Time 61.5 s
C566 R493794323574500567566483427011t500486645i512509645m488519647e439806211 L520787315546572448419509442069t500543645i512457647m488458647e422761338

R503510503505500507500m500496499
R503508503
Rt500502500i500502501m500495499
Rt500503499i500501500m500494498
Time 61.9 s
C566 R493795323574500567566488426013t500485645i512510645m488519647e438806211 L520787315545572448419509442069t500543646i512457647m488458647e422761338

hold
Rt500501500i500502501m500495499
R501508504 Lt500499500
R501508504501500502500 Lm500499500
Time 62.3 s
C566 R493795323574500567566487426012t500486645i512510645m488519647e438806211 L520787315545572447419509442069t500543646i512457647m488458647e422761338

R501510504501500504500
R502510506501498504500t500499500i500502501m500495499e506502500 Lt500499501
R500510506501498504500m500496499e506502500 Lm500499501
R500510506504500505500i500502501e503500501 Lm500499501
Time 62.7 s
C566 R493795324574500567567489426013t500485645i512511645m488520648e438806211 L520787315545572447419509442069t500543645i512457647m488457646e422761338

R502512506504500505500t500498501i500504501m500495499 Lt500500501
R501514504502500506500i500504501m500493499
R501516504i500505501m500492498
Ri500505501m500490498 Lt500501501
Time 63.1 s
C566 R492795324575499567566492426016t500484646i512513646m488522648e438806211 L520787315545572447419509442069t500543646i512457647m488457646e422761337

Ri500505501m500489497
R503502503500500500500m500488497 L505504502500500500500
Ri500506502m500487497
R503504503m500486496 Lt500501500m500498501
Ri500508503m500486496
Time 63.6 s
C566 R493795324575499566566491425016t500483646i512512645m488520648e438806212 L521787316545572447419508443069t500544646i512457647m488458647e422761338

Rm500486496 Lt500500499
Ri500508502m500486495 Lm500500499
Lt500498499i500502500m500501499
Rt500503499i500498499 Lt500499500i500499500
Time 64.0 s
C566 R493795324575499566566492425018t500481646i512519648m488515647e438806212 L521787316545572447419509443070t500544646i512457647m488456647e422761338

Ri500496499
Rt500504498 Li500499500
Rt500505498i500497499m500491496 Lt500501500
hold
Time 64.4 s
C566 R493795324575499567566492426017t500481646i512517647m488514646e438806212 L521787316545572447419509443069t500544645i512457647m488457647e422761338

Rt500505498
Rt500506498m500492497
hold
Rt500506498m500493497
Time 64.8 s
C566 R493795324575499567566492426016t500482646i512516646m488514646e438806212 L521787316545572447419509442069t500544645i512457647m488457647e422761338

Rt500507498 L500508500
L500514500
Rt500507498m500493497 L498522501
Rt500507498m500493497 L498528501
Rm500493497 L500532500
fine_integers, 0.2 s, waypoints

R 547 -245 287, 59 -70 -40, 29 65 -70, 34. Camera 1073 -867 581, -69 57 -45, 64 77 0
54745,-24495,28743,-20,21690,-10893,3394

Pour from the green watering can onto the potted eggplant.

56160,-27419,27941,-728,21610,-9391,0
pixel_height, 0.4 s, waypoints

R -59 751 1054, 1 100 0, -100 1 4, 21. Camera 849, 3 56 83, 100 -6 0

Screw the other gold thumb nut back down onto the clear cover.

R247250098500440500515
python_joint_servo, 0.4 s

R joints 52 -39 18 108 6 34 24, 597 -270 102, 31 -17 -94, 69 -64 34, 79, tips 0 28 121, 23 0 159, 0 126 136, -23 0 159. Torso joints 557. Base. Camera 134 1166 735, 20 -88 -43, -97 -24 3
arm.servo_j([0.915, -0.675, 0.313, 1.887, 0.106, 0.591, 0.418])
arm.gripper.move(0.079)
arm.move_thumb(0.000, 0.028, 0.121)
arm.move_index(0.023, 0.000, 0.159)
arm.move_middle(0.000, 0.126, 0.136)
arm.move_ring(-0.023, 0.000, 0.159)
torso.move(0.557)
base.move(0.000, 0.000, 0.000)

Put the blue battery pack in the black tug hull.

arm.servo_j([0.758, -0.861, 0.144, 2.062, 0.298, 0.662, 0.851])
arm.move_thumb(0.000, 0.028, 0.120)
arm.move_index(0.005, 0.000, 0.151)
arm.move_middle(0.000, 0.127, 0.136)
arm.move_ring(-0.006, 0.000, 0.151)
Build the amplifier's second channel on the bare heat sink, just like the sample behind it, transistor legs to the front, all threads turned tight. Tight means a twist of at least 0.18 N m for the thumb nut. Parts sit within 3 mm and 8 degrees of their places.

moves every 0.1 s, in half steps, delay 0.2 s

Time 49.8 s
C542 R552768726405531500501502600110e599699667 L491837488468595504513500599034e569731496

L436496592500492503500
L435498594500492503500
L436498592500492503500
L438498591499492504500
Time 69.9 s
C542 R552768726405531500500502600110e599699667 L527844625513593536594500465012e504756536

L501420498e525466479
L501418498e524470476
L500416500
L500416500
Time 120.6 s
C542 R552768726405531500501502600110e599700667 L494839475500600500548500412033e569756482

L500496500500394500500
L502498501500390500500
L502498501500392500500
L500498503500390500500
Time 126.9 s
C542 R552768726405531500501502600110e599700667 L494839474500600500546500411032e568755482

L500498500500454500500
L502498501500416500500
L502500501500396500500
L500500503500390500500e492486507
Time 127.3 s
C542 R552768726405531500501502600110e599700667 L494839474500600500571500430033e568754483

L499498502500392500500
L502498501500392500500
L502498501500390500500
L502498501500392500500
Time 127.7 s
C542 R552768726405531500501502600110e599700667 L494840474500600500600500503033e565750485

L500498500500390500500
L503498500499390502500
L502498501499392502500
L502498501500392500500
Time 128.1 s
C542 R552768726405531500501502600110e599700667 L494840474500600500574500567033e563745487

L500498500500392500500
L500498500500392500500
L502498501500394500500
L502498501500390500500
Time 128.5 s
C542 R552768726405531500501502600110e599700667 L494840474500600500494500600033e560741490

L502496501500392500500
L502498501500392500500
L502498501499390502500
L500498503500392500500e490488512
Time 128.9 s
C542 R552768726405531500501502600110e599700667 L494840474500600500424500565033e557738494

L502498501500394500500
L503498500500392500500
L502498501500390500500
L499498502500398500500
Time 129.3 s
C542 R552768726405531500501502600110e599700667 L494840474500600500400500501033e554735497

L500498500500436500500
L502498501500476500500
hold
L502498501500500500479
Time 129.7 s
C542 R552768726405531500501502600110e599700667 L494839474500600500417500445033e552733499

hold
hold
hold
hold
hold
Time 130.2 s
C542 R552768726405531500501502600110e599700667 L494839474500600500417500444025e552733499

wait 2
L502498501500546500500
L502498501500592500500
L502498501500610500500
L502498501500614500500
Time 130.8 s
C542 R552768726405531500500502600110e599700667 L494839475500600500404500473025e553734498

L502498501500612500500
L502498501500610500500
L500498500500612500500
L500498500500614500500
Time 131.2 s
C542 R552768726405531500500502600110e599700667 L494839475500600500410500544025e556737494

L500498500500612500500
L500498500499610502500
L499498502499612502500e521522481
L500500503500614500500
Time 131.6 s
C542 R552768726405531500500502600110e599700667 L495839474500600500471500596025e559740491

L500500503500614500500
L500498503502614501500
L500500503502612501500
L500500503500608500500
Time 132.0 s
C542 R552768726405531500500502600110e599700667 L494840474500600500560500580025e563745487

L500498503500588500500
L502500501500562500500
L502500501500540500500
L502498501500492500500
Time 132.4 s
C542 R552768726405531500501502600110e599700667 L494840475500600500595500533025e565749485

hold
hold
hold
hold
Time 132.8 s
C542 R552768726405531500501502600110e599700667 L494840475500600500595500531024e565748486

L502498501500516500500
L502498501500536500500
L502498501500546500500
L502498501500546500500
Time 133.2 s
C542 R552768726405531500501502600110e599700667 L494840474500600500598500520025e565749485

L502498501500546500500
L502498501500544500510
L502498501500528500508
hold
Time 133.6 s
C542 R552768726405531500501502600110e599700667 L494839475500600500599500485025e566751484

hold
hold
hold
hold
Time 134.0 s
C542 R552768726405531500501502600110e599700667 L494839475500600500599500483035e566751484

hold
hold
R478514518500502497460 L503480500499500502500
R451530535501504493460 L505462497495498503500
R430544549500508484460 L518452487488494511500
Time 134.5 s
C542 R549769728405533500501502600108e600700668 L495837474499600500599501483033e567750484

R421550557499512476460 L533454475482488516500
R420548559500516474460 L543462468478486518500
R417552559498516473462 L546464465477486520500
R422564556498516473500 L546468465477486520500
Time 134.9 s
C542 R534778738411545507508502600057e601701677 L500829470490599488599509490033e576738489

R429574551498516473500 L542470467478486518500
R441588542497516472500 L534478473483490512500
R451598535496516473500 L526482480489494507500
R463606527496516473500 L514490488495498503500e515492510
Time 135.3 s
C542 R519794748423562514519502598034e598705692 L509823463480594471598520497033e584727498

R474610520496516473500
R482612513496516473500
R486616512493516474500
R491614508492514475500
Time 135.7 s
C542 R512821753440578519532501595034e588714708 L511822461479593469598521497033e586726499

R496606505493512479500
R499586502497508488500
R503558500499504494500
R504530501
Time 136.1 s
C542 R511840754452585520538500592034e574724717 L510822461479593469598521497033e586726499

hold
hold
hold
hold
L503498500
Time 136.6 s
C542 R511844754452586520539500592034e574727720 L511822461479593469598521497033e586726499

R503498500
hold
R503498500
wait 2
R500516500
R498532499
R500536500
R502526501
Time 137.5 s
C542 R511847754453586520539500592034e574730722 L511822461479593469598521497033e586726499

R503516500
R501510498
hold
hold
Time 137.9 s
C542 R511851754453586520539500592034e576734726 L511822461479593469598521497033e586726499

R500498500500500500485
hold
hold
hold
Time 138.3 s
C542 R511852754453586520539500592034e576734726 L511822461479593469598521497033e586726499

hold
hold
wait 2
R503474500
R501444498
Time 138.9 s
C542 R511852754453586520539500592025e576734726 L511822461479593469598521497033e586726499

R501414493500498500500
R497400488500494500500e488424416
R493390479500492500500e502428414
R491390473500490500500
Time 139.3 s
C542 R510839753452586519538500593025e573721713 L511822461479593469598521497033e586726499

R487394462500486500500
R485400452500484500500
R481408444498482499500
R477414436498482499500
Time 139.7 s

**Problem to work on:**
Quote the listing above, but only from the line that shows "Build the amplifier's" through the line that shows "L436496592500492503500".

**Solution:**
Build the amplifier's second channel on the bare heat sink, just like the sample behind it, transistor legs to the front, all threads turned tight. Tight means a twist of at least 0.18 N m for the thumb nut. Parts sit within 3 mm and 8 degrees of their places.

moves every 0.1 s, in half steps, delay 0.2 s

Time 49.8 s
C542 R552768726405531500501502600110e599699667 L491837488468595504513500599034e569731496

L436496592500492503500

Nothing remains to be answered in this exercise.